Lately, I have been hearing people, both men and women, talking about the possibility of marrying down. The concept being is that they would marry someone making a lower salary and possibly having less education. For instance, a professional business woman making a high salary would consider herself “marrying down” if she married a truck driver. A college professor would consider himself marrying down if he married a high school grad. If you find yourself in the position of considering “marrying down”, please don’t do it. You will only wind up messing up someone’s life who loves you. You see, if to you, you are marrying down, that means you will probably be ashamed of your spouse around your friends. You will not want to let them know what he does for a living or what her level of education is. You will obviously feel superior. Consequently, you won’t truly value your spouse’s opinion on very much. You will find yourself thinking condescending thoughts leading to making condescending remarks. If you are a woman, you will probably become rude, controlling and bossy. You will try to play it off by claiming to be a “strong woman.” In reality, you are really just rude, controlling and bossy. If you are a man, you will become rude, controlling and bossy.
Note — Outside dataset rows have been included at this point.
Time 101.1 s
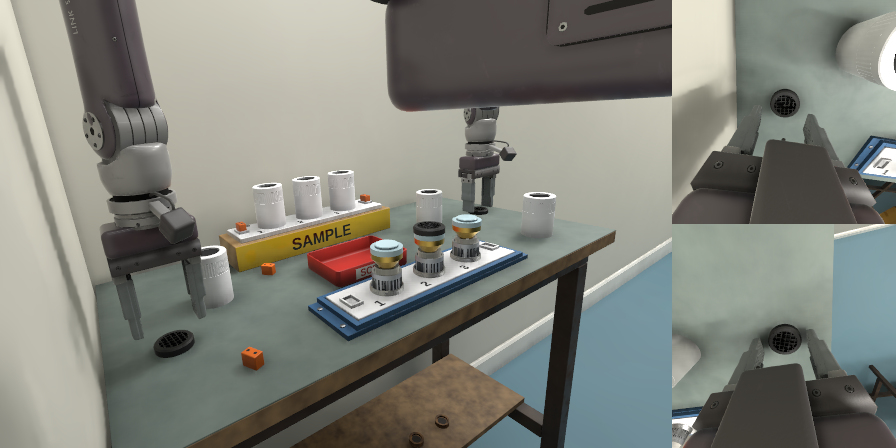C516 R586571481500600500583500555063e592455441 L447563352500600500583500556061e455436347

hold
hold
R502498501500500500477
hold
You will try to play if off by claiming to be an intellectual with an “A” type personality. In reality, you are just rude, controlling and bossy. Strong, intelligent people know how to treat people; especially their spouses. Now, unless you married an idiot, your spouse will notice these things and there goes any chance for a fulfilling relationship.
Here is another side of this. If you get married to someone already thinking you are marrying down, you are right in terms of money, social status, education and such. But, you spouse is also marrying down in terms of character. You are showing poor character by your attitude. And, as stated before, you are just going to mess up someone’s life. And the worst part, you will most likely wind up finding (manufacturing) reasons to blame them for it. And the saddest part is, if you had married each other with the right attitude of acceptance, you wouldn’t be concerned about what others think. As time goes on, differences in education, salaries, social status and such will no longer matter. As you build a life together, you work through things, all sorts of things. You have to remember you did not marry a truck driver, you married a husband. You did not marry a high school grad. You married a wife. The same is true coming from the other direction. What you do for a living has very little to do with the making of a great marriage relationship. Don’t take my word for it. Pay attention for yourself to all of the educated, wealthy and connected people who go through multiple divorces. Look at all of the poor and middle class people that get divorced. Neither money nor the lack of it keeps marriages together. When possessions and social status are prominent in your relationship, you may as well go straight from the church to divorce court. Enjoy the ceremony and cut your losses right away. Save yourself and your spouse from all of the unnecessary pain and drama of what will most likely become a loveless marriage. If you have that “marrying down” attitude and you can’t find anyone in your financial, social and educational realm who wants to marry you, again, don’t get married and mess up someone else’s life. Marriage is hard enough without being with someone who has a superiority complex. There is hope, though. You can always change your view.